Splashing around in a small backyard pond can do a lot to damage its natural ecosystem. For example, you can very easily trample or destroy the many plants present in the pond that work hard to filter and keep the water clean. And if there are fish in the pond, you can step on them, disrupt their food source, or even introduce chemicals and bacteria from your clothes or skin that are harmful to them.

All of this is especially true if we’re talking about a small backyard pond you built yourself. These kinds of ponds are usually carefully crafted to preserve the delicate balance between plants, fish and bacteria. Humans should not be swimming in such a pond if you want to maintain its ecosystem.

But don’t despair, just make sure the pond is big enough and it will be fine for swimming. The ideal size for a backyard swimming pond is at least 25-30 feet and 6 feet deep. A pond this size will suit most individuals and families just fine while giving enough space for the surrounding plants, fish and fauna to survive and thrive.

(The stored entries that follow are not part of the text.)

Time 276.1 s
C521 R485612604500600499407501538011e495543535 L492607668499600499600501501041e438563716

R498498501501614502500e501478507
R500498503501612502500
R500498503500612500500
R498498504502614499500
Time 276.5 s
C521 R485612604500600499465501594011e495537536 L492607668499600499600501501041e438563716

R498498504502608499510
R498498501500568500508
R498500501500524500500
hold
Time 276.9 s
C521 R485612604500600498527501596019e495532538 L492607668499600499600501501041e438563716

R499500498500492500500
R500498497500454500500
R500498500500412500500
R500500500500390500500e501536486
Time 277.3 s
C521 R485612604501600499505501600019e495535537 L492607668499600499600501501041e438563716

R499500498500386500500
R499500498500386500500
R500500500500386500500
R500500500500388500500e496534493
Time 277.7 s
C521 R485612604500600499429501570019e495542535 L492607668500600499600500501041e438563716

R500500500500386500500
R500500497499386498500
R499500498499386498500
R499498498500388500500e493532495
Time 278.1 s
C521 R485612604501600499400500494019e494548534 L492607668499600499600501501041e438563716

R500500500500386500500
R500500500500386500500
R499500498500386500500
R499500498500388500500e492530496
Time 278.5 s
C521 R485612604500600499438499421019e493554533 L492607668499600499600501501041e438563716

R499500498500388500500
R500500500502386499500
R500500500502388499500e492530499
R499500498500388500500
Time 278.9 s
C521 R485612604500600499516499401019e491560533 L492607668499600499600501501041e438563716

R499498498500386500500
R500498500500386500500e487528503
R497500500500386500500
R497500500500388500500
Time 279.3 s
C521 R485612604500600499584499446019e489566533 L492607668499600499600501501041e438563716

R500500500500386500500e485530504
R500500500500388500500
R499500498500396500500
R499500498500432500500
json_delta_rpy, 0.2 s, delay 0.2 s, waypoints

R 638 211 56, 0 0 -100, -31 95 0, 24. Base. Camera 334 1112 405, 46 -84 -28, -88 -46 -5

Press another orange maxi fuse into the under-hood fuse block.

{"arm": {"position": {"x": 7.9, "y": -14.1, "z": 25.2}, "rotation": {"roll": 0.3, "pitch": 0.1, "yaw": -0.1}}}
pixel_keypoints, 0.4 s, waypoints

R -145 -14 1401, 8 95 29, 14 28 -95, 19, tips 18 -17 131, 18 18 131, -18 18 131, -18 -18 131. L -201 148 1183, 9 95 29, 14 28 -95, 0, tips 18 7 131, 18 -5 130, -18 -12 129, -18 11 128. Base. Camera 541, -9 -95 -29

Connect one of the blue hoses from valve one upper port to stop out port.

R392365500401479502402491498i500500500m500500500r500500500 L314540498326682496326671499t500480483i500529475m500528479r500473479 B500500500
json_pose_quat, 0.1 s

Build Your Own Backyard Swimming Pond

If you backyard pond isn’t quite appropriate for swimming, why not build one that’s designed for it?

When planning your backyard swimming pond, keep a few important things in mind:

  • Make sure the pond is big enough – 25-30ft is usually good.
  • Make sure there is a comprehensive filtering system to keep the water clean and clear.
  • Test the water quality regularly, especially at the beginning and end of each season.
  • Consider adding docks or steps so you can get in and out of the pond safely.
Make sure your swimming pond has accessible spots for safe entry and exit.

How To Build A Backyard Swimming Pond

There are lots of ways to build a swimming pond, just as there are lots of ways to build any kind of pond. These are the general set of steps you’ll be following once you’ve planned out the details.

  1. A swimming pond needs to be deep enough, so start with a 6 foot deep, 25-30ft hole and add a sand base, so the final depth is about 5.5 feet.
  2. Remove sharp rocks that can puncture the liner and backfill it with compaction sand.
  3. Add a pond liner to the bottom of the hole and cover it with large and small stones to protect it and give it a natural look and feel.
  4. Plan where you want to place your deck, dock, plants, deep areas and water features. Make sure you place them in areas so that people can safely enter and exit the pond without falling onto large or sharp rocks.
  5. Install a filtering system so that clean, fresh water is constantly replenishing stagnant or dirty water in the pond.
  6. Edge treatment – lay sod and go around the pond trimming excess liner and bury the rest of it with rock and mulch to make it look natural.
  7. Make sure to cover or bury any sharp edges near or around the edge of the pond to protect bare feet.

As you can see, building a swimming pond isn’t much different than building a regular pond, it just has an added emphasis on size and proper filtration.

Filtration can take many forms, from a purely mechanical system that physically pumps water through an artificial filter to a completely natural one. A natural filtration system often involves running water through a shallow area full of plants and gravel that absorbs any unwanted materials.

Final Thoughts

A pond can easily become the focal point of your property, especially when its safe for swimming.

The main thing to look out for in a swimming pond is the quality of the water. If you smell something foul or see anything dead floating on the water’s surface, it’s probably not safe for swimming. However, a pond with water that’s been thoroughly tested and kept clean throughout the year can be safely used for swimming.

Test your backyard swimming pond regularly to make sure there aren’t harmful levels of e. coli and other unwanted bacteria. This way you can avoid getting sick or even worse in some extreme cases.

Algae, on the other hand, is usually safe to swim near even if it’s a little gross.